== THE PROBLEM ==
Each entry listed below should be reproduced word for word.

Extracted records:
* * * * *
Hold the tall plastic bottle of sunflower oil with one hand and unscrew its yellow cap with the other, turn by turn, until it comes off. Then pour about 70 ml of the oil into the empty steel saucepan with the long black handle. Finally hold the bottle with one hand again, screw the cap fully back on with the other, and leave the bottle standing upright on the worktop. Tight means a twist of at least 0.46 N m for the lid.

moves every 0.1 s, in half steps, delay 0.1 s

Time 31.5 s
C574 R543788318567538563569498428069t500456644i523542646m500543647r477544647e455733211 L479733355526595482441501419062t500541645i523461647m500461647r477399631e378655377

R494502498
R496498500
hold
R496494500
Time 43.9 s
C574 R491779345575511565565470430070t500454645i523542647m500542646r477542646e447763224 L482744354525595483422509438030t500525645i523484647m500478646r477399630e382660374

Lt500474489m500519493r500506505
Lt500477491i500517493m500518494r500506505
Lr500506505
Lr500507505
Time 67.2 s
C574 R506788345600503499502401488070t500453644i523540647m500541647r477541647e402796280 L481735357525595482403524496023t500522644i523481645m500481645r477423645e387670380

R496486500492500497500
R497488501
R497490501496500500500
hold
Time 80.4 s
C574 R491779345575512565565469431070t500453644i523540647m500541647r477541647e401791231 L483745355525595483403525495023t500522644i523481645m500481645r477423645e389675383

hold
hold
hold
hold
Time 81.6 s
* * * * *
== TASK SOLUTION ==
Hold the tall plastic bottle of sunflower oil with one hand and unscrew its yellow cap with the other, turn by turn, until it comes off. Then pour about 70 ml of the oil into the empty steel saucepan with the long black handle. Finally hold the bottle with one hand again, screw the cap fully back on with the other, and leave the bottle standing upright on the worktop. Tight means a twist of at least 0.46 N m for the lid.

moves every 0.1 s, in half steps, delay 0.1 s

Time 31.5 s
C574 R543788318567538563569498428069t500456644i523542646m500543647r477544647e455733211 L479733355526595482441501419062t500541645i523461647m500461647r477399631e378655377

R494502498
R496498500
hold
R496494500
Time 43.9 s
C574 R491779345575511565565470430070t500454645i523542647m500542646r477542646e447763224 L482744354525595483422509438030t500525645i523484647m500478646r477399630e382660374

Lt500474489m500519493r500506505
Lt500477491i500517493m500518494r500506505
Lr500506505
Lr500507505
Time 67.2 s
C574 R506788345600503499502401488070t500453644i523540647m500541647r477541647e402796280 L481735357525595482403524496023t500522644i523481645m500481645r477423645e387670380

R496486500492500497500
R497488501
R497490501496500500500
hold
Time 80.4 s
C574 R491779345575512565565469431070t500453644i523540647m500541647r477541647e401791231 L483745355525595483403525495023t500522644i523481645m500481645r477423645e389675383

hold
hold
hold
hold
Time 81.6 s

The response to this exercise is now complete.